Last week, US banks borrowed a record $153 billion from the Federal Reserve, up from $5 billion the week before.

"Deposits are leaving [regional banks], so the Feds gonna be forced to cut rates, because you've pushed up the Fed Funds rates so high," McDonald said. "[Federal Reserve Chairman Jerome] Powell was on the Hill 10 days ago telling us that the banking system was fine and he doesn't understand this like interest rate risk for the regional banks and it's unconscionable... he was either lying or didn't understand what he's done. It's one of the two."

GLOBAL IMPACT

McDonald said Russia and China should be more resilient to the impact of the US banking crisis, but Beijing will not be able to completely shield its economy from the fallout considering it is exposed to the European economy and US consumer.

"China is very exposed to the European economy and the US consumer, so China doesn't avoid this at all," McDonald said.

On the other hand, Russia benefits from the fallout because it increases the value of their hard assets, such as gold, McDonald said.

"They [Russia and China] benefit because they're hard asset countries, you know, they benefit from higher gold prices," McDonald said.

However, McDonald pointed out that Russia will be hurt by its oil industry as its current account is starting to roll over.

After Russia began its special military operation in Ukraine, the countries of the so-called collective West actively searched for ways to limit Moscow’s energy-related income, notably from oil and gas. The effort culminated in a $60 price cap imposed by the G7 member states and Australia on December 5.

Western sanctions may have weakened some global banks heading into the current shakeup, but it did not play any critical role in the current dilemma, McDonald said.

"Sanctions weaken some of the global banks, you would have had maybe some more assets, but I wouldn't say that's a game changer," McDonald said.

Europe, however, is the region most feeling the ripple effects from the United States.

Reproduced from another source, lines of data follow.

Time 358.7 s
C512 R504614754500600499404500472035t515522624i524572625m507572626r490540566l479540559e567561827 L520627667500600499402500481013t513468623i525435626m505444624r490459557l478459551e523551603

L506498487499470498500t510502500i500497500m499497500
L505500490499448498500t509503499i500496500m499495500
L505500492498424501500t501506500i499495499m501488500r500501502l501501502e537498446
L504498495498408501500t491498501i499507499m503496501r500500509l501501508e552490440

"We're already seeing leveraged loans, high yield bonds, we're seeing a pretty sharp deterioration in credit conditions, and so equities are bouncing, which they always do on the policy responses," McDonald said. "So we had a big response in Europe. So the European banks have bounced sharply because there's this big merger between Credit Suisse and UBS. You want to use these rallies to sell to lighten on equities."